Quote:
Originally Posted by Cotton Hill
These teams used to be pretty evenly matched.
Not sure why Navy can consistently field a decent team and Army fields a crummy one.
A few reasons, I think. The Iraq and Afghanistan wars really decimated Army's recruiting in ways it didn't for Navy and Air Force--being in a boat or plane is rightly perceived as being safer than dodging IEDs while leading combat patrols against an insurgency. This shrank an already limited recruiting pool (entry standards to the academy are quite stringent) that had consisted of academically minded kids who were all-conference type players but otherwise had limited potential to play Division 1/FBS football.
There was also an unfortunate string of coaches who moved away from triple option. A conventional, single back offense just doesn't work when you're outweighed by 50 lbs/player on the line. A traditional offense also meant that opposing teams had to spend very little practice time preparing to play Army, whereas the triple option forces teams to spend time practicing on how to stop it (blow your assignments against a triple option attack and you'll get gashed at 12-14 yard clips).
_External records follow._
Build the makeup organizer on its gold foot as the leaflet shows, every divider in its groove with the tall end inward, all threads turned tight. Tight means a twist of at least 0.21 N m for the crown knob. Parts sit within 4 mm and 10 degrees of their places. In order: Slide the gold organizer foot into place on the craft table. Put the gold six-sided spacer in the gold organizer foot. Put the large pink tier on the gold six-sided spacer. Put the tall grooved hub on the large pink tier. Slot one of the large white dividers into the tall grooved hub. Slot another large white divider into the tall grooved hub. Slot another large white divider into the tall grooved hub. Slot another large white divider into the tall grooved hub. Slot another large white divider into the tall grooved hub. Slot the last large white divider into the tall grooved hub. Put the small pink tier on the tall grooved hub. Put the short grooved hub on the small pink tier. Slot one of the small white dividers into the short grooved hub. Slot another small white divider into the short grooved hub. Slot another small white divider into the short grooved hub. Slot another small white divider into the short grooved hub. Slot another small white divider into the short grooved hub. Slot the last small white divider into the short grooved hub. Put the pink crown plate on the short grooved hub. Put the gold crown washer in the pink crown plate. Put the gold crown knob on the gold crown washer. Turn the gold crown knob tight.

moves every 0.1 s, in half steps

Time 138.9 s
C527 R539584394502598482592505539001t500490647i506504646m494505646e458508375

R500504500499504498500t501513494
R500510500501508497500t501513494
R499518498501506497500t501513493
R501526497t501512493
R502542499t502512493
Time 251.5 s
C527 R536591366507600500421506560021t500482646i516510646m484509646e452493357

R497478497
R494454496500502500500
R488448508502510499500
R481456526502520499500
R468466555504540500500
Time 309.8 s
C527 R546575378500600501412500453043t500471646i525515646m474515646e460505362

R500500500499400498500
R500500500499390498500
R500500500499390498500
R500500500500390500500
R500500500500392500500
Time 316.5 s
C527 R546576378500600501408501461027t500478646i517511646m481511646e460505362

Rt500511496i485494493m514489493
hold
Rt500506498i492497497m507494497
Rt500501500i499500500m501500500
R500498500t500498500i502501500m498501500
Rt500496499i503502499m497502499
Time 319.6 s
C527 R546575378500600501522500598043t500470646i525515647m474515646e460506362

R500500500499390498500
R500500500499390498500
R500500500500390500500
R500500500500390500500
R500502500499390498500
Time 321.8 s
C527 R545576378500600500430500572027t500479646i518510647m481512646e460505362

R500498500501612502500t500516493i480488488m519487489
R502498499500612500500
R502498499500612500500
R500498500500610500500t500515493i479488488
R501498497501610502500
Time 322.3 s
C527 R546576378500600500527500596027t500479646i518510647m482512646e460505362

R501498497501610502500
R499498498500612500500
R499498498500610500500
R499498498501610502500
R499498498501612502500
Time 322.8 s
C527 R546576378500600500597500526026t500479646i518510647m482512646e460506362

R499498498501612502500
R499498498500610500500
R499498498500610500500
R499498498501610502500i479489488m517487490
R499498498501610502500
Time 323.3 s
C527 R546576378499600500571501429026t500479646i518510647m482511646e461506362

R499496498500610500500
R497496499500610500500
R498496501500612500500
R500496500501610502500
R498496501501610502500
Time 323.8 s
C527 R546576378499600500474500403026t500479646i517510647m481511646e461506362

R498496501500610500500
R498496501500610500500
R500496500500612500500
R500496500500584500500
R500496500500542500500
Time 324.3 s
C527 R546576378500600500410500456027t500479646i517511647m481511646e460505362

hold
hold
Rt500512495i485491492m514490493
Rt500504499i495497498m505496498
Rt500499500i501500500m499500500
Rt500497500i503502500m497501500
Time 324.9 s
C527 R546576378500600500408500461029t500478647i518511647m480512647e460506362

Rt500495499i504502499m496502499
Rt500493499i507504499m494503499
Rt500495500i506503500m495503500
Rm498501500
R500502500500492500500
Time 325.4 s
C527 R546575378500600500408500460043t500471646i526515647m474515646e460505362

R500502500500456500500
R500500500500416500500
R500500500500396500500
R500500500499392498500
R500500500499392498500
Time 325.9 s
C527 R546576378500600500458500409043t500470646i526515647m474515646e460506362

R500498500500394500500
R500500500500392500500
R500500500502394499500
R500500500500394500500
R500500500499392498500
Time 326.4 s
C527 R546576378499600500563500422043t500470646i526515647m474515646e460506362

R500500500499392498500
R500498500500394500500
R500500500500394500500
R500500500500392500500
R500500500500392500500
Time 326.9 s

While Army has had a poor year (lots of injuries), I feel pretty good that Jeff Monken (a Paul Johnson disciple) will get things turned around eventually. There's a deeply entrenched culture of losing in the program that regrettably won'd disappear overnight.
Also, huge credit to Navy for putting together 8ish win seasons over the last ten years, which is a pretty impressive ceiling for a service academy.